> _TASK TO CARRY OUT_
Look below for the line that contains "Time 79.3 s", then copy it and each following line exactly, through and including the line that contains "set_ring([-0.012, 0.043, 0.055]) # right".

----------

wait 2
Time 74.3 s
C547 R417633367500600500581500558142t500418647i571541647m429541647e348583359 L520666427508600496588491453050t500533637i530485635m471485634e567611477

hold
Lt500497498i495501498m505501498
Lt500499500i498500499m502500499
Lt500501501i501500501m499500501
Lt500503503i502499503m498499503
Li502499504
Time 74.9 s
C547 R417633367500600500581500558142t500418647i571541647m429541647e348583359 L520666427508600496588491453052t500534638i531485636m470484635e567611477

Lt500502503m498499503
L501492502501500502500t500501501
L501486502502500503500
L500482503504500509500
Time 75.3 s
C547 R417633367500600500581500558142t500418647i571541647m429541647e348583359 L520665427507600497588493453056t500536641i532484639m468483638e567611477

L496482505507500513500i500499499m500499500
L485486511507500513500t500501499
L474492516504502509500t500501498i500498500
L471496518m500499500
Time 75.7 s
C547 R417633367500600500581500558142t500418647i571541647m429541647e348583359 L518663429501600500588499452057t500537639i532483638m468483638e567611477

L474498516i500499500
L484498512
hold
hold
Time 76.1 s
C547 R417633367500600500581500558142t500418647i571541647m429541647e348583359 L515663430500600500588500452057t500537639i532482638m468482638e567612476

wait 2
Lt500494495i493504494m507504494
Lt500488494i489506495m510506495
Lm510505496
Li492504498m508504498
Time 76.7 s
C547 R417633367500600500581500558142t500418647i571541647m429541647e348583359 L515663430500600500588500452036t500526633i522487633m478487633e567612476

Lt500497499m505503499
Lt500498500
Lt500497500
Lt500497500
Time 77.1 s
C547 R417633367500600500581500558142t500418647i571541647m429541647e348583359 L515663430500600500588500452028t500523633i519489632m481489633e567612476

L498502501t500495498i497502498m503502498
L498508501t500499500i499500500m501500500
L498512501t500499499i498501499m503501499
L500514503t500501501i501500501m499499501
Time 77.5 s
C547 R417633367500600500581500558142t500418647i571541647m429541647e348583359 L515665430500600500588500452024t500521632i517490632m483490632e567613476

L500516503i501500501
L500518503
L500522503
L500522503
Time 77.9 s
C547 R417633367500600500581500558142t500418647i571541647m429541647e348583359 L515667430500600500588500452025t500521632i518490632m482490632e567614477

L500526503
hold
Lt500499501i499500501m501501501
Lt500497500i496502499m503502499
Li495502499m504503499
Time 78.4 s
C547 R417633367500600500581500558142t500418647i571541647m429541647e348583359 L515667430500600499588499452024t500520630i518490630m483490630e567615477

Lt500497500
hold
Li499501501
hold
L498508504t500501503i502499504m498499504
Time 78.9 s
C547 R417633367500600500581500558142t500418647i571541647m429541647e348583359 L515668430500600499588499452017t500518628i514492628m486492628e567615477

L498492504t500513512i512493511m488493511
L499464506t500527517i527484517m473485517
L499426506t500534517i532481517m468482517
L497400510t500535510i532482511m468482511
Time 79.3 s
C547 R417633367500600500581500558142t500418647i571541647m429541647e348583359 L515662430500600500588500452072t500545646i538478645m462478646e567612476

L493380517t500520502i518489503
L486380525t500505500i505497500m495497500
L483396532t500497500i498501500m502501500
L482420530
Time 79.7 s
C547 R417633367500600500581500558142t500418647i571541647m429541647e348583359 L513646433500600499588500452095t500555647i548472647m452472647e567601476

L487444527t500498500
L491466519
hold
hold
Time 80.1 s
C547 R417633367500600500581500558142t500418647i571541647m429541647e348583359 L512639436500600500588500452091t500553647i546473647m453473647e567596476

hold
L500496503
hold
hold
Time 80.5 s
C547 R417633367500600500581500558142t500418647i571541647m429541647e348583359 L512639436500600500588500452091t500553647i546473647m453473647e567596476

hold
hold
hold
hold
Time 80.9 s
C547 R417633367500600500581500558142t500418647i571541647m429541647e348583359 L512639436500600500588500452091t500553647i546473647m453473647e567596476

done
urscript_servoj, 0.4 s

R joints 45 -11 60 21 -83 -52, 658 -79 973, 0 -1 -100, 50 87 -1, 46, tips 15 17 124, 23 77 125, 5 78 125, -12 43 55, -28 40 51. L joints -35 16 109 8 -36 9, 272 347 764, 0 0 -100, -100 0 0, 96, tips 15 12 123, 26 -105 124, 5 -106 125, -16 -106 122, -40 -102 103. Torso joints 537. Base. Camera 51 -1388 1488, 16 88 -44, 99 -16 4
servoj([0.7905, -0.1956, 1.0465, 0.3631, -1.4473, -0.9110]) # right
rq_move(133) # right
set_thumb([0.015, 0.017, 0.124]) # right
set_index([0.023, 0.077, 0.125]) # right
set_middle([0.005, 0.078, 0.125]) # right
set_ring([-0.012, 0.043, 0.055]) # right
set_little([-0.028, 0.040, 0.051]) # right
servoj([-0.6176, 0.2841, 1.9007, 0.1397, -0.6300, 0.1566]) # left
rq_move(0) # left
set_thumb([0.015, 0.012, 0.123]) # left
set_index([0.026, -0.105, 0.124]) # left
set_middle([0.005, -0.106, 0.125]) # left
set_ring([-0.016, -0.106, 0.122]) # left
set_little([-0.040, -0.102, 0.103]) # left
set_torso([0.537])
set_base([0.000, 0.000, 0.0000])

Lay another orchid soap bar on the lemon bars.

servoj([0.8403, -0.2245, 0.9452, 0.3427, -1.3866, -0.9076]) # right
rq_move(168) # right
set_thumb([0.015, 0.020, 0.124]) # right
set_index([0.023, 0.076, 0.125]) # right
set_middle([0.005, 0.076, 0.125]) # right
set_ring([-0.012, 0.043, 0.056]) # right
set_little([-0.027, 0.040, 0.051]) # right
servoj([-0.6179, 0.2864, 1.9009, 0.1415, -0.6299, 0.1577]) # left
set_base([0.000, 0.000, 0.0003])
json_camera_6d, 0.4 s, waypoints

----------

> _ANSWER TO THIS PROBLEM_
Time 79.3 s
C547 R417633367500600500581500558142t500418647i571541647m429541647e348583359 L515662430500600500588500452072t500545646i538478645m462478646e567612476

L493380517t500520502i518489503
L486380525t500505500i505497500m495497500
L483396532t500497500i498501500m502501500
L482420530
Time 79.7 s
C547 R417633367500600500581500558142t500418647i571541647m429541647e348583359 L513646433500600499588500452095t500555647i548472647m452472647e567601476

L487444527t500498500
L491466519
hold
hold
Time 80.1 s
C547 R417633367500600500581500558142t500418647i571541647m429541647e348583359 L512639436500600500588500452091t500553647i546473647m453473647e567596476

hold
L500496503
hold
hold
Time 80.5 s
C547 R417633367500600500581500558142t500418647i571541647m429541647e348583359 L512639436500600500588500452091t500553647i546473647m453473647e567596476

hold
hold
hold
hold
Time 80.9 s
C547 R417633367500600500581500558142t500418647i571541647m429541647e348583359 L512639436500600500588500452091t500553647i546473647m453473647e567596476

done
urscript_servoj, 0.4 s

R joints 45 -11 60 21 -83 -52, 658 -79 973, 0 -1 -100, 50 87 -1, 46, tips 15 17 124, 23 77 125, 5 78 125, -12 43 55, -28 40 51. L joints -35 16 109 8 -36 9, 272 347 764, 0 0 -100, -100 0 0, 96, tips 15 12 123, 26 -105 124, 5 -106 125, -16 -106 122, -40 -102 103. Torso joints 537. Base. Camera 51 -1388 1488, 16 88 -44, 99 -16 4
servoj([0.7905, -0.1956, 1.0465, 0.3631, -1.4473, -0.9110]) # right
rq_move(133) # right
set_thumb([0.015, 0.017, 0.124]) # right
set_index([0.023, 0.077, 0.125]) # right
set_middle([0.005, 0.078, 0.125]) # right
set_ring([-0.012, 0.043, 0.055]) # right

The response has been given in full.